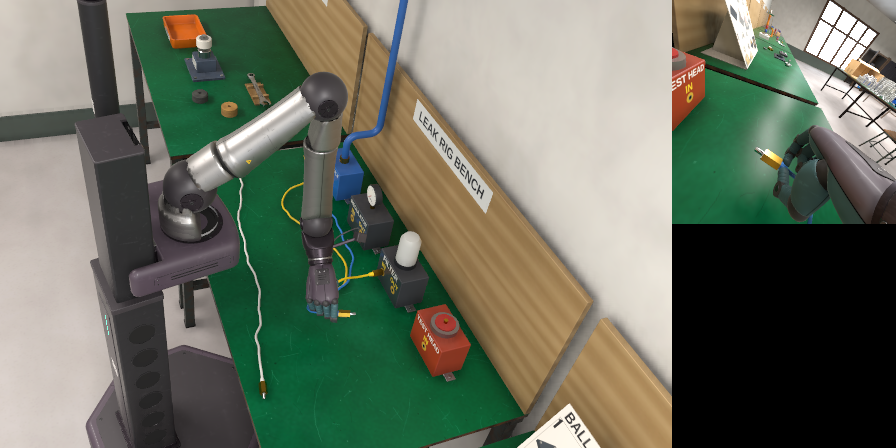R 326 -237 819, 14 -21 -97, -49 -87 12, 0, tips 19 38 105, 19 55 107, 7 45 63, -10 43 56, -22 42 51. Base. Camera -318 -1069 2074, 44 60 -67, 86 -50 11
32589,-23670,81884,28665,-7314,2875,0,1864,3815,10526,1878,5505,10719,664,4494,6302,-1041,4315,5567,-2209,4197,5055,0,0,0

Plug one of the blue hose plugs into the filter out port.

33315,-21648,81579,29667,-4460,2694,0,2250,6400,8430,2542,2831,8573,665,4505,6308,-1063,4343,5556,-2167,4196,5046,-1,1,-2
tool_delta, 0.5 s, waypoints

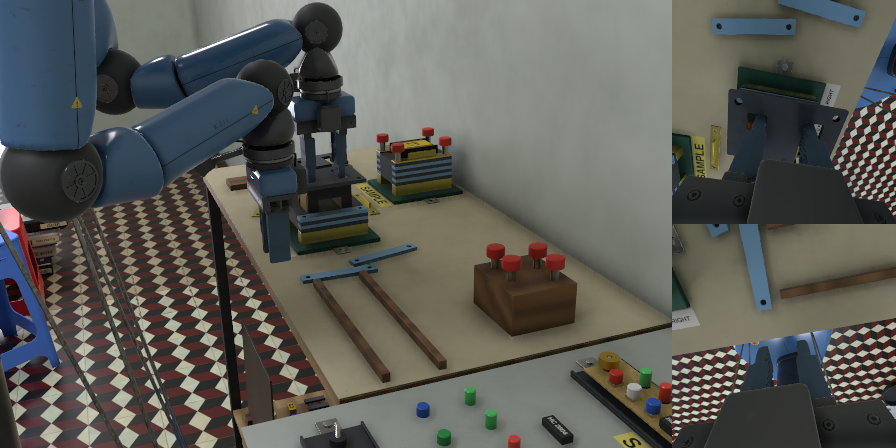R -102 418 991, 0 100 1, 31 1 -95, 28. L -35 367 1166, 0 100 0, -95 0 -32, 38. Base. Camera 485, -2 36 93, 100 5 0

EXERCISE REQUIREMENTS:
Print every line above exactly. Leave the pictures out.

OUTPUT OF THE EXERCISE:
R 326 -237 819, 14 -21 -97, -49 -87 12, 0, tips 19 38 105, 19 55 107, 7 45 63, -10 43 56, -22 42 51. Base. Camera -318 -1069 2074, 44 60 -67, 86 -50 11
32589,-23670,81884,28665,-7314,2875,0,1864,3815,10526,1878,5505,10719,664,4494,6302,-1041,4315,5567,-2209,4197,5055,0,0,0

Plug one of the blue hose plugs into the filter out port.

33315,-21648,81579,29667,-4460,2694,0,2250,6400,8430,2542,2831,8573,665,4505,6308,-1063,4343,5556,-2167,4196,5046,-1,1,-2
tool_delta, 0.5 s, waypoints

R -102 418 991, 0 100 1, 31 1 -95, 28. L -35 367 1166, 0 100 0, -95 0 -32, 38. Base. Camera 485, -2 36 93, 100 5 0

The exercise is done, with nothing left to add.